This month on Writers Ask Writers, we’re talking tools of the writer’s trade, and I’m delighted to welcome our special guest, Melbourne crime writer Angela Savage. I’ve just read the first in Angela’s Jane Keeney PI series (Behind the Night Bazaar), set in Chiang Mai, and can’t wait to read the rest (The Half-Child and The Dying Beach).
I don’t really think myself as having ‘tools of trade’, although I have a studio full of ‘stuff’ that probably qualifies. Here’s a random selection:
Reference books: shelves and shelves of them, accumulated over three decades of work as a book editor—many, perhaps most, of them pre-dating the internet.
Stationery: I couldn’t get by without my post-it notes, markers in every colour, and more pens and pencils than the average person would use in a lifetime. My late Burmese cat, Daisy, once famously ate all the post-it notes off the side of a manuscript, which is why her successor is not allowed on the desk!
Notebooks: ordinary A4 or foolscap lined lecture books, plus travel journals in all shapes and sizes.
Talismans: because I am open to the idea of good luck (not bad).
Manila folders: possibly half the world’s supply, and yes, I know what’s in most of them, although on occasion I’ve been surprised.

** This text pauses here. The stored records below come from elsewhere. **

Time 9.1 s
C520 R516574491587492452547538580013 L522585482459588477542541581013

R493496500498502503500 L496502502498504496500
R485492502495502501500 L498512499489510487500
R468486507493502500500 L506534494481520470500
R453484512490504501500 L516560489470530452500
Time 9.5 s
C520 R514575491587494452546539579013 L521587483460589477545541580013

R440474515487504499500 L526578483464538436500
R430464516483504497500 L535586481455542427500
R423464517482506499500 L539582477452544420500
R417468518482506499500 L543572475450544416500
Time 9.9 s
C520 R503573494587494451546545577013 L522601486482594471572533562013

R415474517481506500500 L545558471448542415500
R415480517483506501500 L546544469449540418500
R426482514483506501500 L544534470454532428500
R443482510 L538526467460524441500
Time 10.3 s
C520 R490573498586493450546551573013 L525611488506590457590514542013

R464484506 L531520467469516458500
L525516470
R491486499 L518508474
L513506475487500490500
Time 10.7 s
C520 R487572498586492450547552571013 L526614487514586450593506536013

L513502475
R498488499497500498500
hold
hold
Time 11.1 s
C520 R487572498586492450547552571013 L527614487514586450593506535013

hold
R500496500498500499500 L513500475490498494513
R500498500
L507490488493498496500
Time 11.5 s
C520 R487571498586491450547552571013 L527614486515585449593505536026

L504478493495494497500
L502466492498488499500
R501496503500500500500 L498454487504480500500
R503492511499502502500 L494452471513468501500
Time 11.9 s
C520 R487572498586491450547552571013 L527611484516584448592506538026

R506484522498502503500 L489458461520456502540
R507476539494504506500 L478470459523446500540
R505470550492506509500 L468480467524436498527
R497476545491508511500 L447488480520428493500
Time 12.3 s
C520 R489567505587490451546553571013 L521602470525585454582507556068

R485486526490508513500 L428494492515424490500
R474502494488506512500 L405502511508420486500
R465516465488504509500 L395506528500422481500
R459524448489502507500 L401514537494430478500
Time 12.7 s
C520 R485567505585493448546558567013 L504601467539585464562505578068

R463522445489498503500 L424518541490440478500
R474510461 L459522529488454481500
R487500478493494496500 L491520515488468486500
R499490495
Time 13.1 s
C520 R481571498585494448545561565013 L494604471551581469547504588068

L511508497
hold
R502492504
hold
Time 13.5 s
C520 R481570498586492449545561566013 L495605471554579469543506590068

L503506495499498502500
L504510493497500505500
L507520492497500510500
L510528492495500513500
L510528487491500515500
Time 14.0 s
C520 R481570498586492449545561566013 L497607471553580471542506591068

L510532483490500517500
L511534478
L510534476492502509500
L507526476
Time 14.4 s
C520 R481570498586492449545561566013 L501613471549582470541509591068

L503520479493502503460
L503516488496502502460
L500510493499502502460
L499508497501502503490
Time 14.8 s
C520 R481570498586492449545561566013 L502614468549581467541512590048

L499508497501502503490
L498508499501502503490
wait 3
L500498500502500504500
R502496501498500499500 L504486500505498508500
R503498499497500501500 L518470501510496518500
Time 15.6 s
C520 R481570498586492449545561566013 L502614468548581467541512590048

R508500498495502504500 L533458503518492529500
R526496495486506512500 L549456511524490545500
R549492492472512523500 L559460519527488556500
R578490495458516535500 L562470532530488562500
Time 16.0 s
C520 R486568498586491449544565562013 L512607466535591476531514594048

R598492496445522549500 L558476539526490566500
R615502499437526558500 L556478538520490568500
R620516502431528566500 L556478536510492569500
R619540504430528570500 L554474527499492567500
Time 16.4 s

Tea: I drink copious volumes every day, at least partially as part of the creative process (time out).
Heavy-duty airconditioner: because I live in Perth!
Technology: I love my MacBook Pro—I’ve been using Macs since Macs began—and I work with Microsoft Word and the Macquarie Online dictionary.
That list only scratches the surface, and it excludes all the pinup boards, archive boxes and research books specific to each of my books. It also excludes these:
because I’ve given them up. Honest.
Here are the links to posts by the other writers, who all have interesting things to say about their tools of trade.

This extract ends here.